Is Anybody Happy in America Anymore?

Culture

A wise man once said: "We are caught up in a realm of name and form. It’s only transitory, this whole world and the names and forms we give things don’t make a difference. Our language works in absolutes: light and dark, black and white, good and bad. We are too caught in the concepts and language, it is really very simple: ‘Who am I?’"

That man was Chun Moon, a Polish monk living in Beomasa Temple in Busan, South Korea. What Chun Moon was getting at is the 7 billion people idea. We are 7 billion people, thinking 7 billion different things, doing 7 billion different things, wanting 7 billion different things. Nowonder everyone feels marginalized.

American Beauties. Let’s focus just on America. The language and rhetoric of our national debates leaves a lingering feeling that no one is escaping crushing blows of “the man.” Ron Paul is being blacked out of the mainstream media and at the same time, the mainstream media itself is crumbling at the hands of the blogosphere. The 99%: marginalized. The 1%: marginalized. Religion: marginalized. The secular world: marginalized. Someone is always down and it is all out war on them. 

Optimism in the Marginalized World.Here is a voice of optimism. In our nation of the marginalized, it is possible that we are keeping each other so in check that no one can honestly say they are winning. Perhaps feeling like the world is out to get you is the sincerest form of flattery. It is all checks and balances at work. 

Maybe it is just the election year run-of-the-mill talk, but it seems like no one is getting a piece of the pie.
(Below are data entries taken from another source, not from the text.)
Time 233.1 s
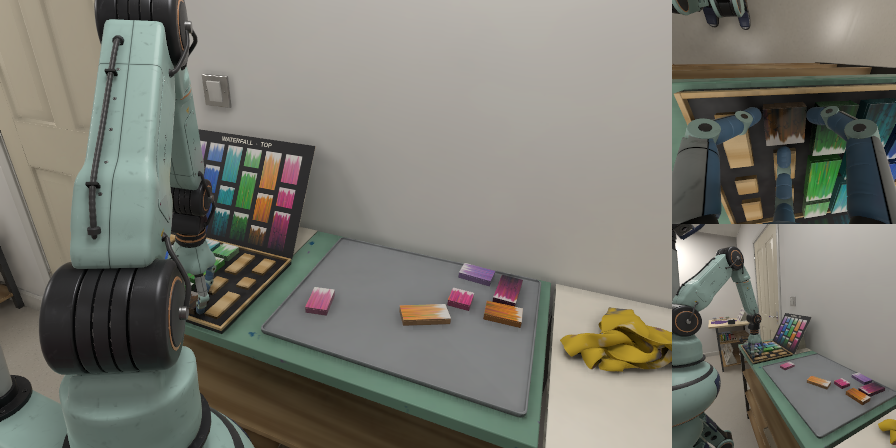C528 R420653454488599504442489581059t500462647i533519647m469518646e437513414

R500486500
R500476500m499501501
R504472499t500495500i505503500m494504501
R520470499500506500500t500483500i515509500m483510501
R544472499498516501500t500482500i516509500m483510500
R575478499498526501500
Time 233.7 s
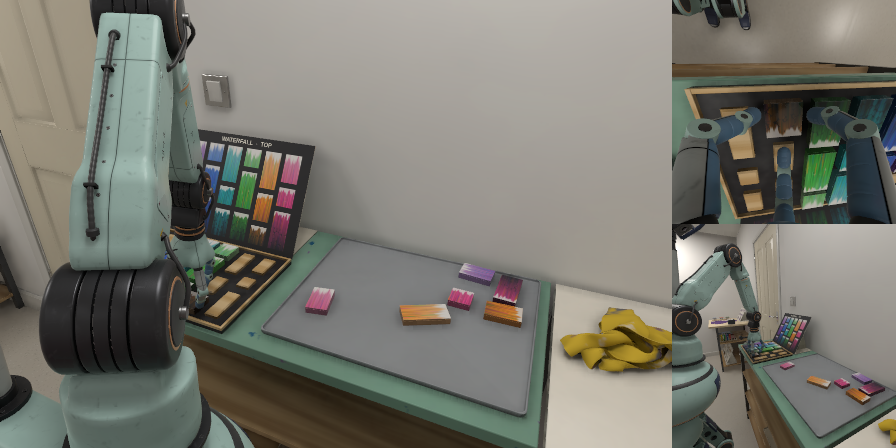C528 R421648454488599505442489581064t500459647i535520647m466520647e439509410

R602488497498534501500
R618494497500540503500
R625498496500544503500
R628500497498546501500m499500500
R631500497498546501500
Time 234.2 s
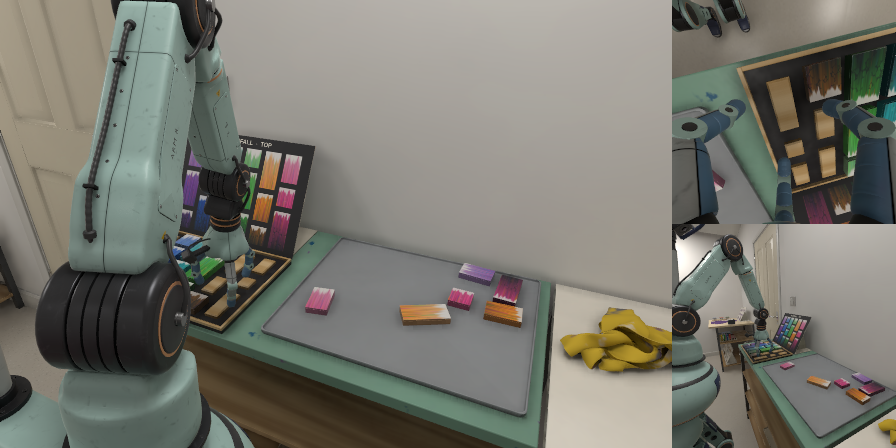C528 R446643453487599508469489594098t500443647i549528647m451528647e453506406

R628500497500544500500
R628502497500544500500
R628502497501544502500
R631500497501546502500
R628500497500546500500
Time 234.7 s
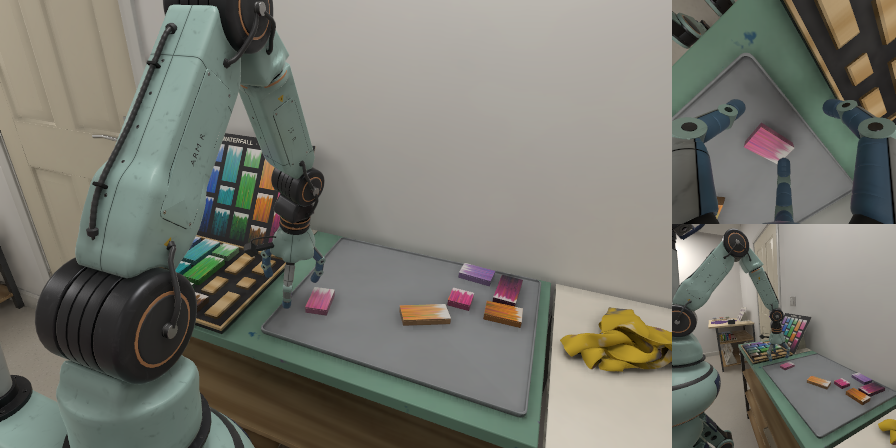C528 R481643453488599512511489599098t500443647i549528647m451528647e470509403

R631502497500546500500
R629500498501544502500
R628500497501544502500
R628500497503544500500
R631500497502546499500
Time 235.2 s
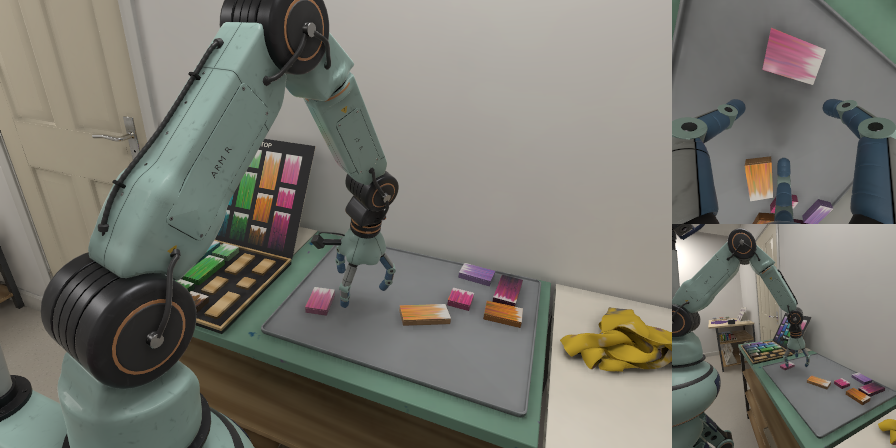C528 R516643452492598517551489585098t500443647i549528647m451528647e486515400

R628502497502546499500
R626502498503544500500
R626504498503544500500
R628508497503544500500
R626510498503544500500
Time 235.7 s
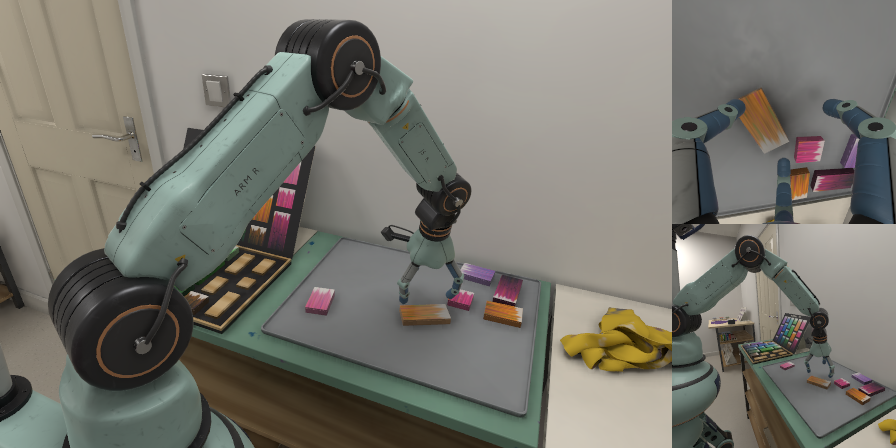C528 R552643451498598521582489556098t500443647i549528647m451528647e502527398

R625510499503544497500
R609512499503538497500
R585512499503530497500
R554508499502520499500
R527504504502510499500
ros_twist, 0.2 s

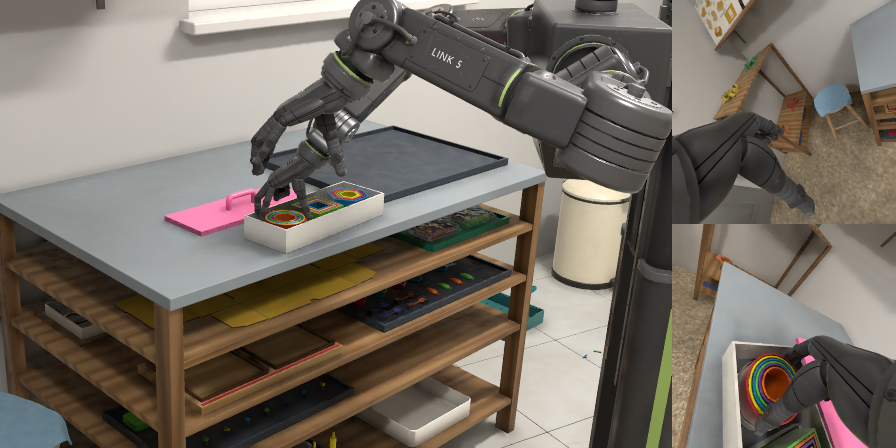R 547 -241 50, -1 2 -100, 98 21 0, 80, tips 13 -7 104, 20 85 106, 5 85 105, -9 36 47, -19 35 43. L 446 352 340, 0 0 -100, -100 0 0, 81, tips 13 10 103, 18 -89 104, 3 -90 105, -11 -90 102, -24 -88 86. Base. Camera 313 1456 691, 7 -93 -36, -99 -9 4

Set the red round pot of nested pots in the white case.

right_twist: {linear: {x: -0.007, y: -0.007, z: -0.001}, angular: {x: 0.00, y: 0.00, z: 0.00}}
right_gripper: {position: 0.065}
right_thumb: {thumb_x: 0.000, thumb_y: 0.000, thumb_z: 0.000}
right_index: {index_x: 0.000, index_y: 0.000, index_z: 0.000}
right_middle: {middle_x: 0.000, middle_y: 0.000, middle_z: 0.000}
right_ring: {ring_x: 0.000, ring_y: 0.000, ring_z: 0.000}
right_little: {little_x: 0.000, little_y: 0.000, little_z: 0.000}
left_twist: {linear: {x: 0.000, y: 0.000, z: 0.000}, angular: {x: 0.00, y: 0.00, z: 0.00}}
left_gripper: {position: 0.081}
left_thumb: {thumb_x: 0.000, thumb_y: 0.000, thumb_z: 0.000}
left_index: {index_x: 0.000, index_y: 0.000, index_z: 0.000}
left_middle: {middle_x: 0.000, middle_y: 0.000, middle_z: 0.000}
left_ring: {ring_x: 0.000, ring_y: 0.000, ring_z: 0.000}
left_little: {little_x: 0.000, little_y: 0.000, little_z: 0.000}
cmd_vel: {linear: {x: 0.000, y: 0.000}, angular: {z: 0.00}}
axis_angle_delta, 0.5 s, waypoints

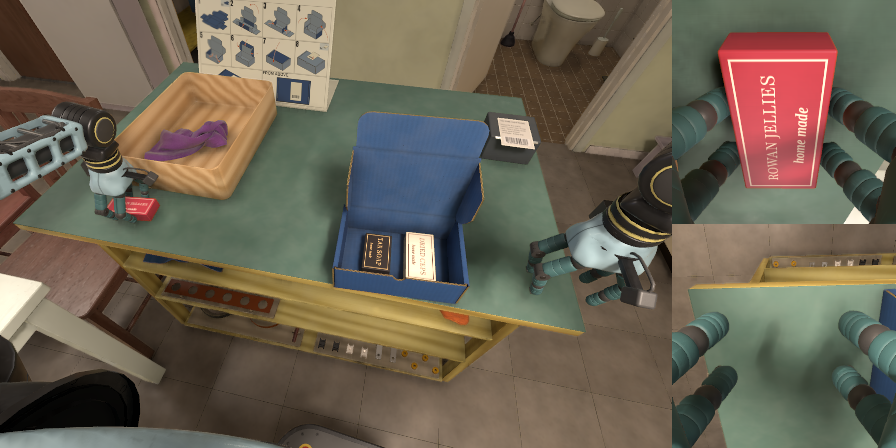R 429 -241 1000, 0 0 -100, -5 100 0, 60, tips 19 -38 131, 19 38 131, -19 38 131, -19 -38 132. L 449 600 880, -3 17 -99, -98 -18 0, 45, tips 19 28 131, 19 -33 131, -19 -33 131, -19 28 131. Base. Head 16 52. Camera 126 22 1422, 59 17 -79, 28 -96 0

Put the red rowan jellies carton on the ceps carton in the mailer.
On the right, Christianity is haunting the secular world, forcing dogma down the throats of the nation and at the same time, Christians are feeling like the secular world (and a socialist president) is pushing them out the door of the national discussion. Everyone is fighting for some ideal they feel is on the brink of being extinguished and that’s not a bad thing.

99 Davids Verses Goliath. In light of the economic recession and general hard times, we have seen the biggest movement: a united, marginalized and working class 99%. It is the 99 Davids verses Goliath story. In New York City, Boston, and LA, hunkered down in the trenches, the voices of the people rang out against the corporations that have done them wrong. Wal-Mart ringing in revenues of $421 billion in 2010 and the other largest 100 corporations with revenues of $13.1 trillion and profits of $605 billion are just not trickling down. And on the other side, Wall Street felt marginalized right back. They are people too, creating jobs and striking against them is striking against the people themselves.
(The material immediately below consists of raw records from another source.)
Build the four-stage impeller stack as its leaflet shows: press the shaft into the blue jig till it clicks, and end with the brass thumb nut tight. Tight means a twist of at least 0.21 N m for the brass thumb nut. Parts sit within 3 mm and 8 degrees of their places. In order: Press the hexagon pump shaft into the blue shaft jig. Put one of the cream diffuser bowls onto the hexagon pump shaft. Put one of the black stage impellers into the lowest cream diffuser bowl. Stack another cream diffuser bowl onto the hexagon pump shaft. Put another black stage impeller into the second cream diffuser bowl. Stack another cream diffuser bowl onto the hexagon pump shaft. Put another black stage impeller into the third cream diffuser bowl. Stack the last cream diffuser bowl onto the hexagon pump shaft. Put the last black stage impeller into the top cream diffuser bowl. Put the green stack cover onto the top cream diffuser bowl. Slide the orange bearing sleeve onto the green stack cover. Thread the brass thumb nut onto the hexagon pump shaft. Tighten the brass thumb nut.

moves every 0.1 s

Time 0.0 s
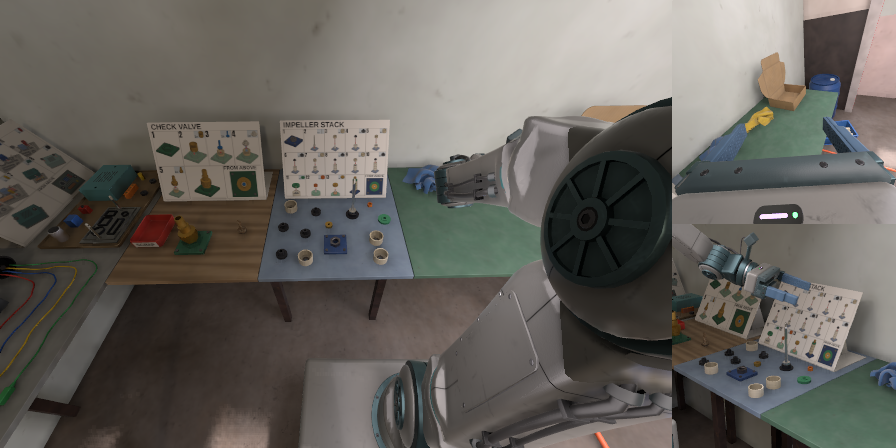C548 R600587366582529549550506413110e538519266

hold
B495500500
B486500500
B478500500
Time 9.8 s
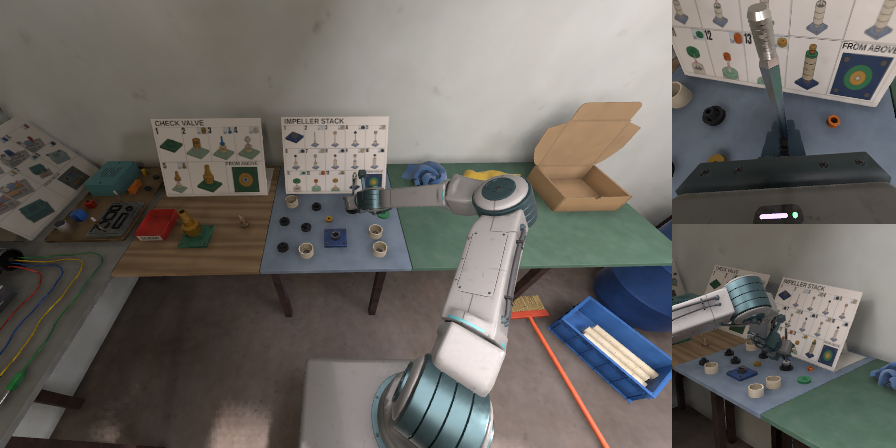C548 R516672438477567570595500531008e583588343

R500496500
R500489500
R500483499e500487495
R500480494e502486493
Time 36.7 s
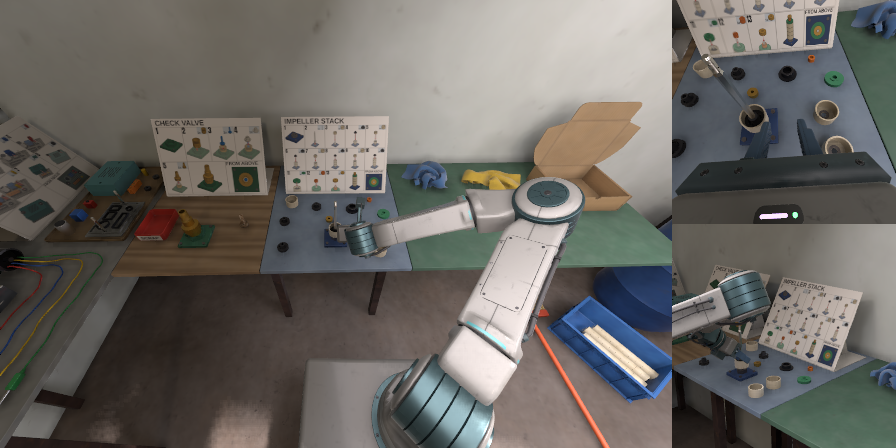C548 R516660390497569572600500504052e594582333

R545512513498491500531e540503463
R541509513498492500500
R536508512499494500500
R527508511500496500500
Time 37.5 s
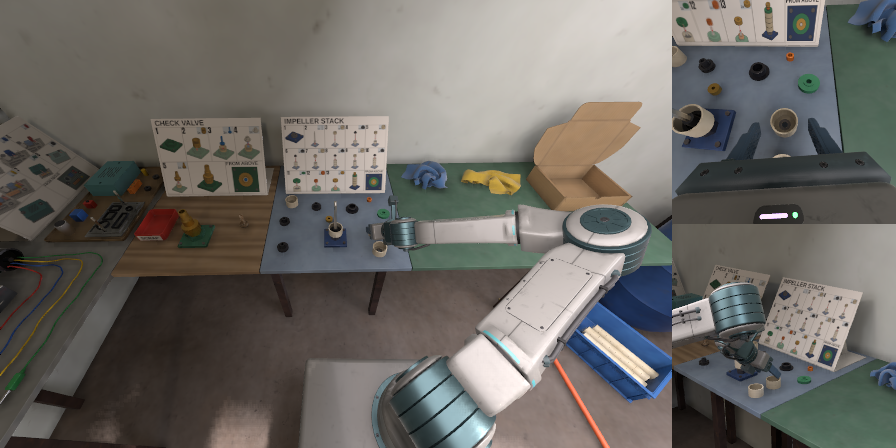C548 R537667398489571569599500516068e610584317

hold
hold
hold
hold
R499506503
The mainstream media is failing to cover the protests of the Occupy Movement on May Day, all while the mainstream media itself is floundering to keep newspapers in circulation that attempt to provide unbiased news backed by researched facts. It is a two-sided fight with no clear idea of who is actually winning or who is actually right or wrong. 

Check Your Facts.Facts have become the sort of unsung casualty in all of these wars. As NPR pointed out (some may argue a bit too liberally) that facts have officially died. It is all about who says it loudest or faster, not who is right. Well, here is the return of the optimism. Facts are transforming, with so much instantaneous information there is no longer a go to compass of objective reason; we are that compass. 
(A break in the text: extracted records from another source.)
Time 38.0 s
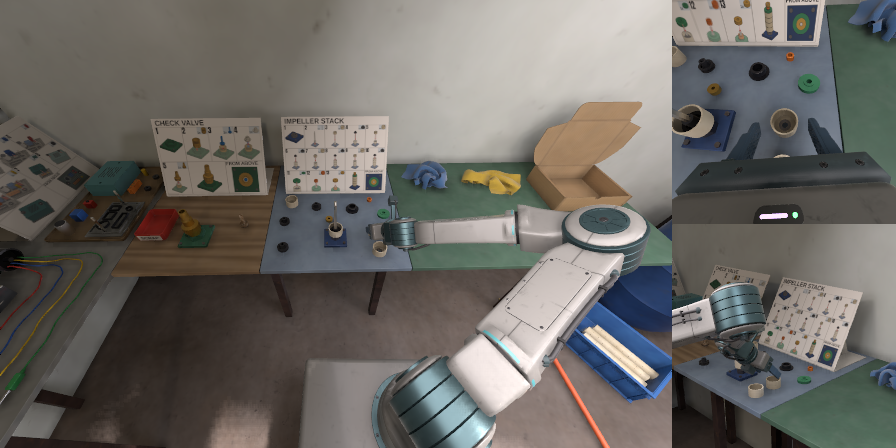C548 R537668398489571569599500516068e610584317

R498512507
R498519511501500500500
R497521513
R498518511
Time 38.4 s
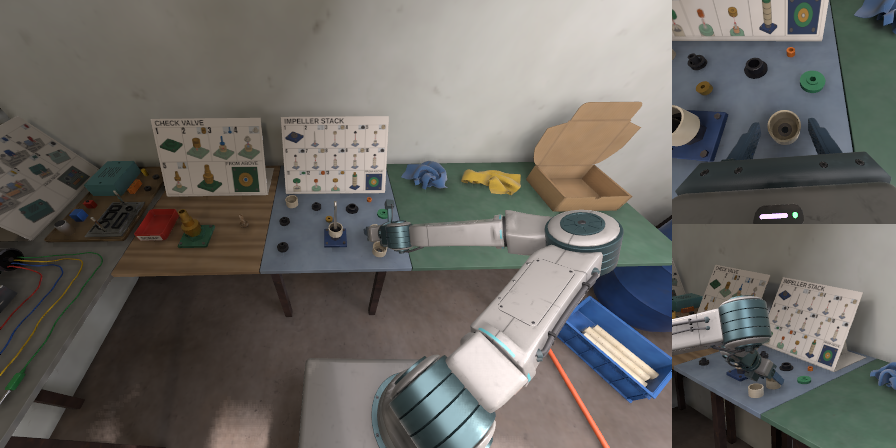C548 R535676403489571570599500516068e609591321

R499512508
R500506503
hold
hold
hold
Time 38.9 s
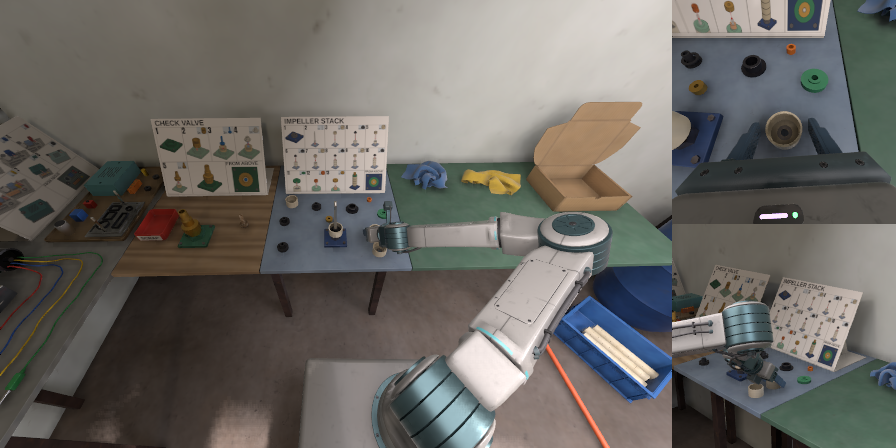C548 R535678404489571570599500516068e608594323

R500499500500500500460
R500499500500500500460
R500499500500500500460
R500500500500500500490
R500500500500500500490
What we are seeing play out in very real time is a discourse of checks and balances. People are not feeling marginalized because one big evil entity has their thumb over them, people are feeling attacked because other attacked people are standing their ground and fighting to prove their ideals. This is the way national discourse must work in the information age, there will never be a winner, only new transforming arguments and eventually, we will get somewhere.

Everyone Wins.Everyone is feeling marginalized because all the other marginalized people are balancing the scale. It is a very centrist world we live in because no one is right and no one is wrong. People just are. At the core of everything is a search for quality. A quality that is ever present, it is just not apparent.

So maybe we are living in a sort of utopia, a place where no one is completely winning and no one is completely losing. It is just small “wins” meeting small “setbacks” as quality drifts in and out of focus. 

The national debates we have and watch only work to strengthen our national dialogues. Eventually, as time passes, the arguments will transform into solutions and we will find new things to argue about; in real time. It is all in search of the quality.